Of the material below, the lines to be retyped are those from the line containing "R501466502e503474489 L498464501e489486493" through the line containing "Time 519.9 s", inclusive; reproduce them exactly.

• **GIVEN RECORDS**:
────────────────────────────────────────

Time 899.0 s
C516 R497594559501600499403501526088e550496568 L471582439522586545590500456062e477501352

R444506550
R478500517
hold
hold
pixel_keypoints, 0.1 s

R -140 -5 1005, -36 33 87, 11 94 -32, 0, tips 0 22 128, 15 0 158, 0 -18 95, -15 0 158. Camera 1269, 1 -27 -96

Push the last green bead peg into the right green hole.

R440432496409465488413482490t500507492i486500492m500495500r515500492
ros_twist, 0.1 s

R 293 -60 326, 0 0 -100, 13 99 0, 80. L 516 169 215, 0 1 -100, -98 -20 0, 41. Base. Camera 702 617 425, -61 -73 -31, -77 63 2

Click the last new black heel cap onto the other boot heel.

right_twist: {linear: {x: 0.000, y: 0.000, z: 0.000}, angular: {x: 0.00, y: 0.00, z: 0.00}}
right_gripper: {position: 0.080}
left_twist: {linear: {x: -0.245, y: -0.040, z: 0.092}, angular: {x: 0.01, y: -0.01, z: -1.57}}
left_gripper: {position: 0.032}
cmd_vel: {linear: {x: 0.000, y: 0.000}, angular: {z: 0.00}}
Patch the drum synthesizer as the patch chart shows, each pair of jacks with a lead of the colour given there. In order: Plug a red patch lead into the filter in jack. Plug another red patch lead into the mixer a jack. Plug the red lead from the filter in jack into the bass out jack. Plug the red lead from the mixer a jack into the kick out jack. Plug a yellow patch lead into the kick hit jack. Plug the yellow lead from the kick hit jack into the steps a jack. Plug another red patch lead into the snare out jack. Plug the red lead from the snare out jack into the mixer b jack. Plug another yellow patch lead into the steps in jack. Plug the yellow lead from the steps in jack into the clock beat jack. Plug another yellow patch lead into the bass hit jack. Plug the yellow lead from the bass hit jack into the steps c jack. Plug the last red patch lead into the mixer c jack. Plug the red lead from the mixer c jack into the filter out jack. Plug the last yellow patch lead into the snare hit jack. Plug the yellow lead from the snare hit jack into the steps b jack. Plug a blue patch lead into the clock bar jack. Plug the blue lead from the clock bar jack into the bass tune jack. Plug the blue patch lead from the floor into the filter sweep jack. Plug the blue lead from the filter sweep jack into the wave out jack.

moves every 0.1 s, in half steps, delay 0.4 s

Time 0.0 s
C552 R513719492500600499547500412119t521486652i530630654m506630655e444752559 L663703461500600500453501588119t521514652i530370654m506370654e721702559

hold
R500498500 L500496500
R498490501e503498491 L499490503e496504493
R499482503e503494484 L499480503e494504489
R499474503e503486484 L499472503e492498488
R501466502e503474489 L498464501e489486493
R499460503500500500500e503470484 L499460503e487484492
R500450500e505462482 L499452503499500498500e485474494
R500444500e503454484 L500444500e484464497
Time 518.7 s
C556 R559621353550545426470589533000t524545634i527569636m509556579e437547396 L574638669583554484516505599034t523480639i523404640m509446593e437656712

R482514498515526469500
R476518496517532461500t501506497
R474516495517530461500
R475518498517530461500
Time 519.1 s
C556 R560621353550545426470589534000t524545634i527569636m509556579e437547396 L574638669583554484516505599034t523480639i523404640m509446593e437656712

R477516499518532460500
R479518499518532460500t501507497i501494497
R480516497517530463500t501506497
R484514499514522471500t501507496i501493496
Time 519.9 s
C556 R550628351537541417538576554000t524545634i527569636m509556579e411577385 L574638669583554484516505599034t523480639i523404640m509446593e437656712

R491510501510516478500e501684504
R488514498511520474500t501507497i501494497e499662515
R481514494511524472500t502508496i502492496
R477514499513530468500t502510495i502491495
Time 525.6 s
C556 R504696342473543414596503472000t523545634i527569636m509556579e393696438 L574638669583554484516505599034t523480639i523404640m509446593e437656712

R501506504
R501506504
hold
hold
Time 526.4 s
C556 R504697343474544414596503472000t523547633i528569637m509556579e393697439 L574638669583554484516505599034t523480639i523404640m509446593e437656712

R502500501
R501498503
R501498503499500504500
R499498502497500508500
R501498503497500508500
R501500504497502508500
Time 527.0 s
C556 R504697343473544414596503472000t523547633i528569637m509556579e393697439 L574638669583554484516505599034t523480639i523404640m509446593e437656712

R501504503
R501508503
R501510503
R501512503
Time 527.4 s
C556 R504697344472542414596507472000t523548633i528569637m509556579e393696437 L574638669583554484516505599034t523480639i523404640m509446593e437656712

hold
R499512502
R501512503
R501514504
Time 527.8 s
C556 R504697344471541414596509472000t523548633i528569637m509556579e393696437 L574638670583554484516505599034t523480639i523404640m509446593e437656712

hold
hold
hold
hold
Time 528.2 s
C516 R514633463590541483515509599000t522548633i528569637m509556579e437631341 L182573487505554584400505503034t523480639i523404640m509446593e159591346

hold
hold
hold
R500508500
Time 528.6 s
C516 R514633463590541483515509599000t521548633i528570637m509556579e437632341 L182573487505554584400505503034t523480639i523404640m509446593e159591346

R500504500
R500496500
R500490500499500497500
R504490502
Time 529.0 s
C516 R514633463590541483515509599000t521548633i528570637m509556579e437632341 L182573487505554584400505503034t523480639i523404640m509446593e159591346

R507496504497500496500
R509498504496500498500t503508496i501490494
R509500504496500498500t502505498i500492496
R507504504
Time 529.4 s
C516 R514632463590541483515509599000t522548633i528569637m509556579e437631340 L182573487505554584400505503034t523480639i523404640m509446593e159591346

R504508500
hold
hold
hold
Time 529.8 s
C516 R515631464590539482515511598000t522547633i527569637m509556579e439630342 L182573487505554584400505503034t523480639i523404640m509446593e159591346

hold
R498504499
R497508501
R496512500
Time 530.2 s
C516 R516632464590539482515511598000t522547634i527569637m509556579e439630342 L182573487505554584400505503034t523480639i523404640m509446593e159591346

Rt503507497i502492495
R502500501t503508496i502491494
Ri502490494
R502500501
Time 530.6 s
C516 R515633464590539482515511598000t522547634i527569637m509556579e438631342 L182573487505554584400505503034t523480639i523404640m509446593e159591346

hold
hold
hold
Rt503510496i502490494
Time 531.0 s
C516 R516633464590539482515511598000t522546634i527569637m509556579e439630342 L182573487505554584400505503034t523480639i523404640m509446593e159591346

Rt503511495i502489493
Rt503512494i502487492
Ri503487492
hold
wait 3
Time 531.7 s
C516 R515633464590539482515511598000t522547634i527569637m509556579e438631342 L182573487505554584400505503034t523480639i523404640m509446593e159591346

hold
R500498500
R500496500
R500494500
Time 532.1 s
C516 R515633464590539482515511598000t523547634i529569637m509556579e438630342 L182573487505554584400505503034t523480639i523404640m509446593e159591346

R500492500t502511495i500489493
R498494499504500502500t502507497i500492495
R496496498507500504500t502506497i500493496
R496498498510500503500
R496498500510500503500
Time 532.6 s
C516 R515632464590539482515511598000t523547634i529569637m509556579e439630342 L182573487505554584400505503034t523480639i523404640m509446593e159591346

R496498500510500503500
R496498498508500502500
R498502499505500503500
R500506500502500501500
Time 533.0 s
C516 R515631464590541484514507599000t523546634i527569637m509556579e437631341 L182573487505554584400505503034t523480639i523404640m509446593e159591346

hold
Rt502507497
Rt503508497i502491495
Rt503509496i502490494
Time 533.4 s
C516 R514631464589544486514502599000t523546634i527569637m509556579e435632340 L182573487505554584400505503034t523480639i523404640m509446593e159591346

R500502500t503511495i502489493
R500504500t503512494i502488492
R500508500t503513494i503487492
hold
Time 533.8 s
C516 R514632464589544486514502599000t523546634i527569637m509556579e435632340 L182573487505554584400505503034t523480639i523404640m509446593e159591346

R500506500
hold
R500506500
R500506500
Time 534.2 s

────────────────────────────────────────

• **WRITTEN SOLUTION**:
R501466502e503474489 L498464501e489486493
R499460503500500500500e503470484 L499460503e487484492
R500450500e505462482 L499452503499500498500e485474494
R500444500e503454484 L500444500e484464497
Time 518.7 s
C556 R559621353550545426470589533000t524545634i527569636m509556579e437547396 L574638669583554484516505599034t523480639i523404640m509446593e437656712

R482514498515526469500
R476518496517532461500t501506497
R474516495517530461500
R475518498517530461500
Time 519.1 s
C556 R560621353550545426470589534000t524545634i527569636m509556579e437547396 L574638669583554484516505599034t523480639i523404640m509446593e437656712

R477516499518532460500
R479518499518532460500t501507497i501494497
R480516497517530463500t501506497
R484514499514522471500t501507496i501493496
Time 519.9 s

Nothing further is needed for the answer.